Outro problema é a obrigação das empresas com mais de 50 empregados em organizar o processo de afiliação de seus trabalhadores a um plano. Inicialmente prevista para entrar em vigor em janeiro de 2014, esta medida foi postergada para o ano de 2015, em função de pressões de distinta natureza. Neste ínterim, muitas empresas de pequeno porte estão estudando a possibilidade de converter seus trabalhadores de tempo integral para parcial (os quais não entram na contagem dos 50 empregados) ou mesmo tercerizar seus trabalhadores para que organizem pequenas empresas vendedoras de serviços. Com isso, a obrigatoriedade se dilui e o aumento esperado na afiliação poderá não se realizar na proporção necessária.

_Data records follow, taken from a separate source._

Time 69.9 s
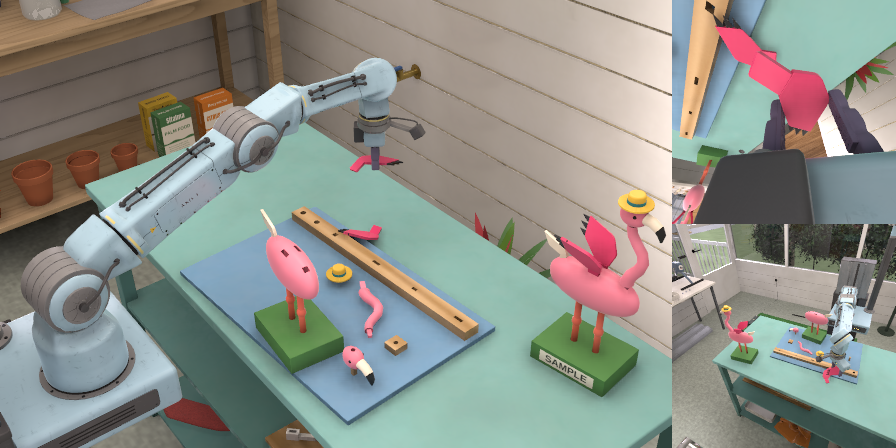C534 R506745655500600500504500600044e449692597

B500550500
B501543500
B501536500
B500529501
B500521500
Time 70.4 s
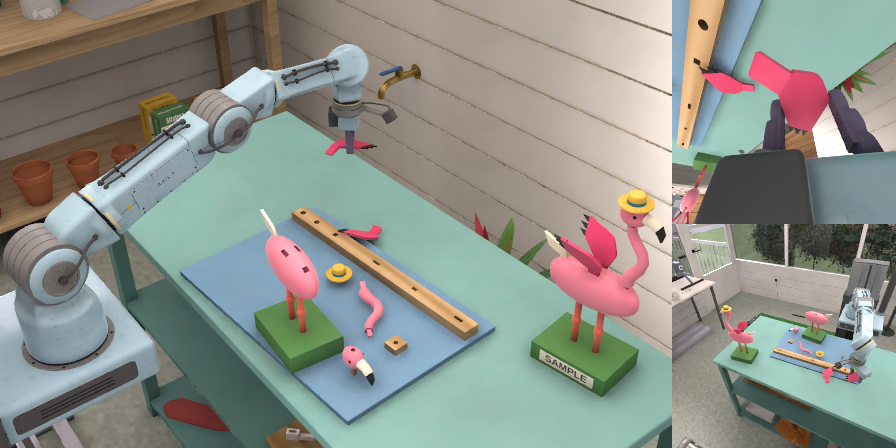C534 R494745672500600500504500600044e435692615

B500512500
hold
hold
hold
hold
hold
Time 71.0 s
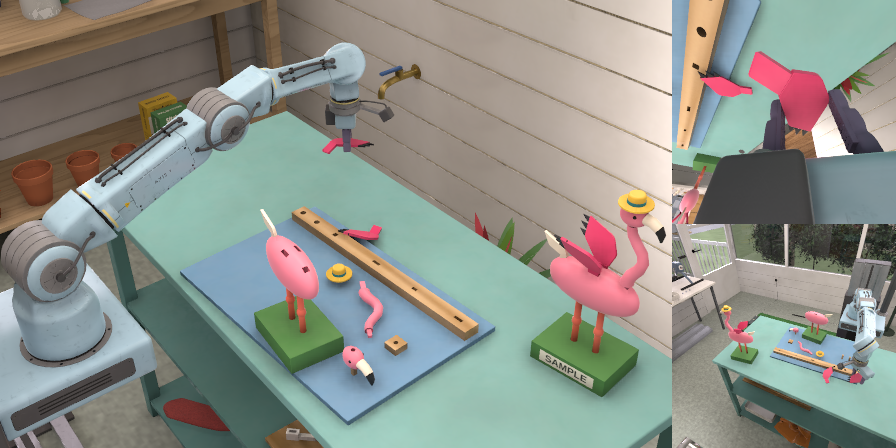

O início do processo de afiliação ao Plano foi conturbado, em função de problemas na página web do Governo para acessar o sistema, gerando muitas críticas e ceticismo em relação a eficiência dos mecanismos de gestão pública para a implementação do Plano. No entanto, estes problemas se resolveram e, no início de 2014 já se registraram cerca de 2 dos 11 milhões esperados para se inscreverem ao longo do presente ano.

Por todas estas incertezas, as expectativas do setor são de que o gasto com saúde salte dos 18% para 18,3% do PIB, entre 2013 e 2014, permanecendo neste patamar até 2018, mas saltando para os quase 20% do PIB em 2022.

Um dos maiores focos de resistência ao Plano, neste momento, são os médicos (incluindo os clínicos gerais e médicos de família) que estão organizando seus próprios esquemas de atendimento aos seus clientes e propondo processos mais personalizados de atendimento que não seriam cobertos pelos Planos de Saúde. Passariam a funcionar dessa forma, como uma fonte permanente de contacto para os pacientes quando necessário mas limitariam o número de pacientes e receberiam deles uma espécie de premio anual por este tipo de serviço personalizado.

Mas de qualquer modo, não resta dúvida de que muitas soluções ainda estão a caminho. O Plano Obama, mesmo com todo o debate que tem gerado sobre os problemas que pretende resolver, é sem vias de dúvida um grande avanço para alcançar progressivamente a cobertura universal em um país que tem os maiores gastos e as maiores desigualdades na cobertura de saúde entre as nações desenvolvidas.